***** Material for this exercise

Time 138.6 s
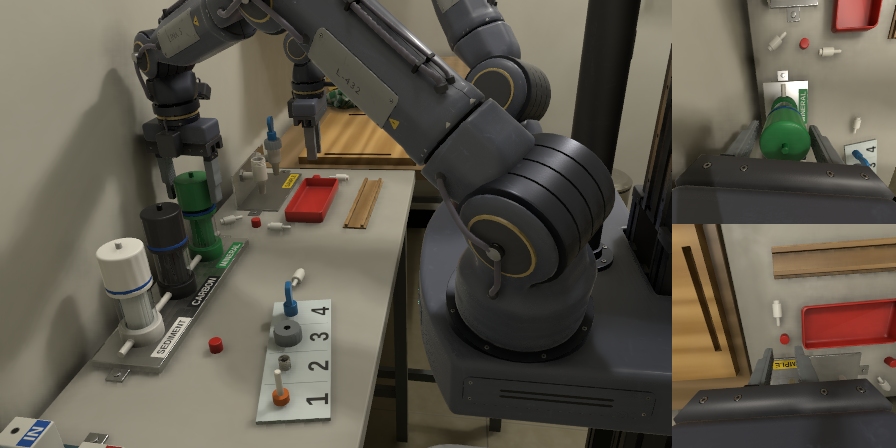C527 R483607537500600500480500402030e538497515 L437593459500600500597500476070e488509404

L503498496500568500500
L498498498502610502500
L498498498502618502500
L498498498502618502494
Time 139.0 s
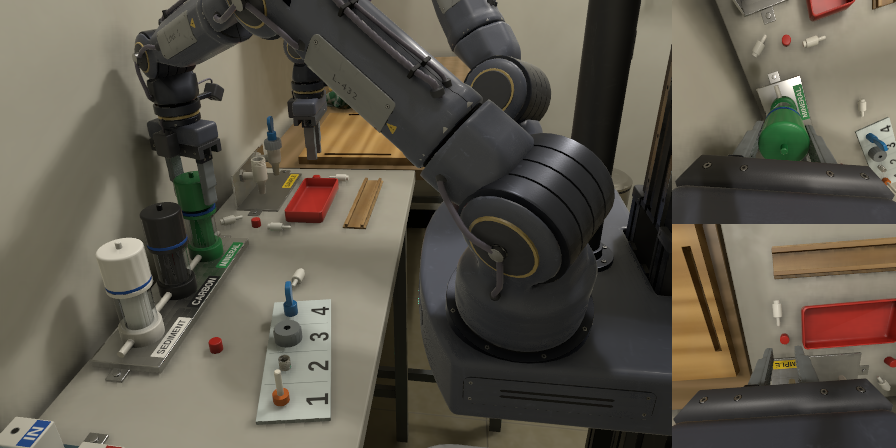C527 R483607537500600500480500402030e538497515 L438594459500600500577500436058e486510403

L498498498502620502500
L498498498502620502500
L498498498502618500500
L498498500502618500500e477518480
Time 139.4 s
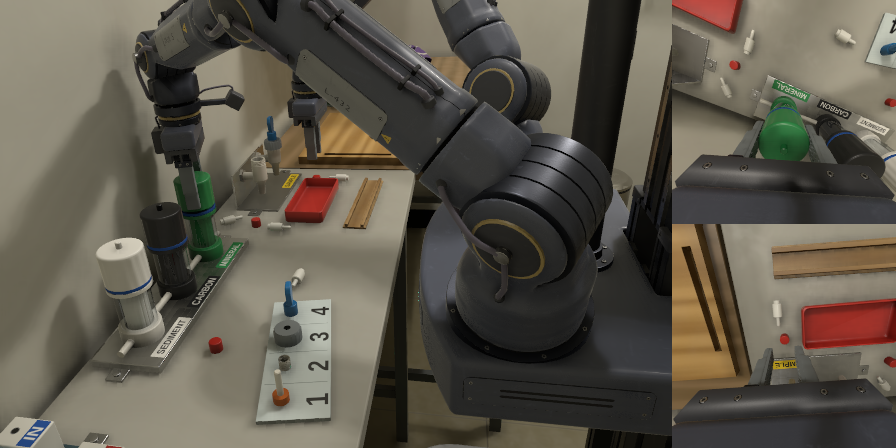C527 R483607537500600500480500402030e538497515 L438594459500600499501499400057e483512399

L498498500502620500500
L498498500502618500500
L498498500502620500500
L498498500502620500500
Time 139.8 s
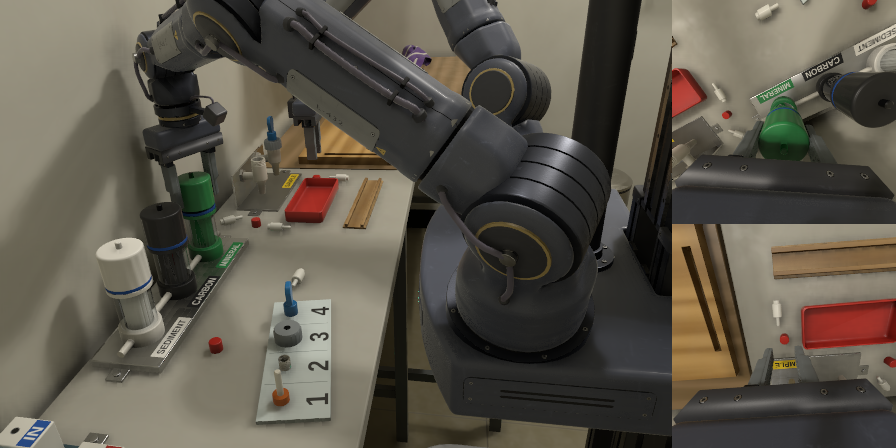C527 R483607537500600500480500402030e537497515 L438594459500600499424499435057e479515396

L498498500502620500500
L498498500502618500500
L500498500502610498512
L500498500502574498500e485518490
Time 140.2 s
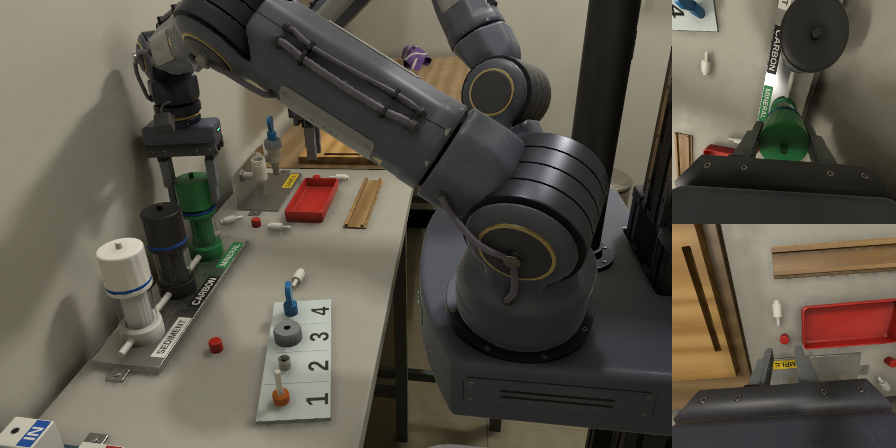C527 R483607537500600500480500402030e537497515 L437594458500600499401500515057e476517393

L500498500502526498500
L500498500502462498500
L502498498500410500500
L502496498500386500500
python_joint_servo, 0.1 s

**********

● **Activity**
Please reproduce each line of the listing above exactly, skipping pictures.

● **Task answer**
Time 138.6 s
C527 R483607537500600500480500402030e538497515 L437593459500600500597500476070e488509404

L503498496500568500500
L498498498502610502500
L498498498502618502500
L498498498502618502494
Time 139.0 s
C527 R483607537500600500480500402030e538497515 L438594459500600500577500436058e486510403

L498498498502620502500
L498498498502620502500
L498498498502618500500
L498498500502618500500e477518480
Time 139.4 s
C527 R483607537500600500480500402030e538497515 L438594459500600499501499400057e483512399

L498498500502620500500
L498498500502618500500
L498498500502620500500
L498498500502620500500
Time 139.8 s
C527 R483607537500600500480500402030e537497515 L438594459500600499424499435057e479515396

L498498500502620500500
L498498500502618500500
L500498500502610498512
L500498500502574498500e485518490
Time 140.2 s
C527 R483607537500600500480500402030e537497515 L437594458500600499401500515057e476517393

L500498500502526498500
L500498500502462498500
L502498498500410500500
L502496498500386500500
python_joint_servo, 0.1 s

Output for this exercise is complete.